Carmen Martín Gaite
LETREROS, RELACIONES SIN DISTANCIA
La
mayoría de las cosas que se dicen no son palabras. Cada uno de nosotros ha
llegado, lamentablemente, a ser el abogado defensor de una situación personal.
Nótese hasta qué punto es esto cierto, parando mientes en el hecho de que son
muy pocas las frases que no comienzan diciendo: «pues yo eso no lo hago» o
cosas análogas. Hay un deseo de justificarse en una selva donde cada uno
esgrime su letrero; no se oyen las palabras, se mira el letrero de quién las
está diciendo y si ese letrero no existe entonces se escuchan algo más, pero
siempre con vistas a colgarlo y quitarse de encima el peligro de una agresión
inesperada: «Ah, ya. Habla en moralista» o bien: «Es un teórico» , «es un reaccionario». Y todas las palabras que
dice se oyen teñidas de ese color. La sociedad que es bien sabia rechaza como
primer revulsivo las palabras desconcertantes. Nótese que no me refiero a las
inauténticas. No rechaza, por supuesto, a las inauténticas o ambiguas, sino a
las pocas que van por libre, vayan por donde sea. Y aún para éstas han creado
carteles como el de «extravagante» y «poseur», también el de «individualista».
Con lo de los letreros se pretende –yo
creo– orientar a los demás más que orientarse uno mismo, que suele estar –como
es de ley en el mundo– desorientadísimo; y esta situación sólo se remediaría
precisamente dejando de pensar un poco en el letrero que nos cuelgan o en el
que deseamos colgar al recién conocido, y hacer esta renuncia, no porque sí,
sino en atención a un mayor respeto por las palabras que dice. Es bien claro
que si otro dice tonterías, debemos rechazarlas como tales tonterías, pero no
atacarle a él ni al letrero que lleva.
Esto –en pequeño– es lo que pasa en las
relaciones familiares (matrimoniales sobre todo). Mucho se habla de la
inveterada incomprensión entre marido y mujer, pero pocas veces se paran los
que padecen a analizar sus raíces. Y sus raíces están en este mismo hecho que he
señalado del apasionamiento, de la falta de distancia. Pocas veces en una
conversación entre cónyuges se esta hablando de algo ajeno a la conversación,
por eso las riñas de novios uno suele recordar dónde se produjeron, pero nunca
lo que se trató de nada.
¡Y lo importante es que al hablar se
trate de algo: por eso hay que establecer la distancia suficiente. No estar
mirando al que habla y pensando en él como una presa a cazar. Sino tener la
buena voluntad de tener la atención abierta a lo que dice.¿Qué dice tonterías?
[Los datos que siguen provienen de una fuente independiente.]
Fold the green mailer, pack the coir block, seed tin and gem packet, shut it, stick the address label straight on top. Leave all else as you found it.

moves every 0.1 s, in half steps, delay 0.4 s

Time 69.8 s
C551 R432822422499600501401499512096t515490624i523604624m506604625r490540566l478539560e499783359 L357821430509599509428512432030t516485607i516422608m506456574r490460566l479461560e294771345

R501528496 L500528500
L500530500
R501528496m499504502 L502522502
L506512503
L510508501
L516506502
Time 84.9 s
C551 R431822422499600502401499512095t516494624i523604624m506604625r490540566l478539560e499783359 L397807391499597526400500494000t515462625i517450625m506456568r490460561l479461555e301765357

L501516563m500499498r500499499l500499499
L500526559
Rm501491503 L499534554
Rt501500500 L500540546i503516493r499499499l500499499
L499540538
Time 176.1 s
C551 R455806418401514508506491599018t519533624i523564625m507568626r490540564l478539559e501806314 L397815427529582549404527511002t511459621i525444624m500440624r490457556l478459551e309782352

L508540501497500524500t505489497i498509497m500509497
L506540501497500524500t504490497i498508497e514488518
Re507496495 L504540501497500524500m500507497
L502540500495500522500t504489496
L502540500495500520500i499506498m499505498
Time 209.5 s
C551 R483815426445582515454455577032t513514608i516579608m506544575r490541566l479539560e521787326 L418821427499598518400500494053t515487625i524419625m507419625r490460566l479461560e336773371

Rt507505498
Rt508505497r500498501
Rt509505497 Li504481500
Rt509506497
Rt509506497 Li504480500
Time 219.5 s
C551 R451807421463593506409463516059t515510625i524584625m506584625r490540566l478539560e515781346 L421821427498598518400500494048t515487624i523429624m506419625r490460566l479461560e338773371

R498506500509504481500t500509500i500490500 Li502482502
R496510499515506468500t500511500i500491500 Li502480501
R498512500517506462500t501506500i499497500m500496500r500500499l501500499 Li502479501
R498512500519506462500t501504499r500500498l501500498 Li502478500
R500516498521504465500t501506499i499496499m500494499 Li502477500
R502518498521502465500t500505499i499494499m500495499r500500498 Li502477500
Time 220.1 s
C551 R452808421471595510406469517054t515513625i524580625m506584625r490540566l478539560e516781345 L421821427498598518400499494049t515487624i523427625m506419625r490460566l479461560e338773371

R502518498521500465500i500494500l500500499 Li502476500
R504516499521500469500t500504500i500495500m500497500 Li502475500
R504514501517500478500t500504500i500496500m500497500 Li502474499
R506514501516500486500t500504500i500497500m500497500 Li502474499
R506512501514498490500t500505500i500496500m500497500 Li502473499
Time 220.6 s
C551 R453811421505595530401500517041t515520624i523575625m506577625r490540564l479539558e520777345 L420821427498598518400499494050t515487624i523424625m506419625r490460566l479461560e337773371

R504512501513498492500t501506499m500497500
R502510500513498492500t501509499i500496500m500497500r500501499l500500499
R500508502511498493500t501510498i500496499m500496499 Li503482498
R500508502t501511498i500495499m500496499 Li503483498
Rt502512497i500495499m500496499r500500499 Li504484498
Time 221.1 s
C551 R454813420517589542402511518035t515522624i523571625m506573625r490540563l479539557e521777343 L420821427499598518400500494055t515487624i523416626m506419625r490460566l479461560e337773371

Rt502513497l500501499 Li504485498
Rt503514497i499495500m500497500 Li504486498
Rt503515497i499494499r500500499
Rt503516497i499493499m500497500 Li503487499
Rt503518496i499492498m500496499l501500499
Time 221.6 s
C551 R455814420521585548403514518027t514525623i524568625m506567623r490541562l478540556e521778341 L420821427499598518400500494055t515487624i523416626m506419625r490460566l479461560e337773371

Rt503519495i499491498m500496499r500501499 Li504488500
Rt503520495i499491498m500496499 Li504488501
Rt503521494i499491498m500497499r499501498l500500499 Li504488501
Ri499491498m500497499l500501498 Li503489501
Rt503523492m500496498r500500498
¡Duro contra ellas y sin piedad! Pero la persona tendría que estar a parte de
estas cuestiones, que se llaman intelectuales. No debería sentirse uno tan
movido instantáneamente a disculparla en nombre de que lleva un letrero afín al
nuestro, o lapidar a veces por simple sospecha, porque nos parece que lleva
otro que consideramos
–tal
vez erradamente– como enemigo.
En razón
inversa a lo que parece que sería deseable, ocurre lo que tanto me pasma y que
ha sido el motivo principal de estas meditaciones. He constatado que la gente
para las tonterías en sí mismas, para los más gruesos errores, tiene una manga
ancha fabulosa. Hay, en el fondo un
total desprecio para lo que se dice; se admiten opiniones gratuitas u hay una
gran tendencia en cambio a anestesiar el defecto desagradable (con tal de que
no inquieten) de las palabras cuando llevan preguntas que ponen en relieve la
complejidad de una situación y la necesidad urgente de pasar a estudiarla a
fondo.
La gente
quiere estar de acuerdo en lo que sea, con los pocos o con los muchos, hay una
prisa fulminante por estar de acuerdo en algo, por quemar las etapas espinosas.
Incluso por negarlas. (Impaciencia de los jóvenes).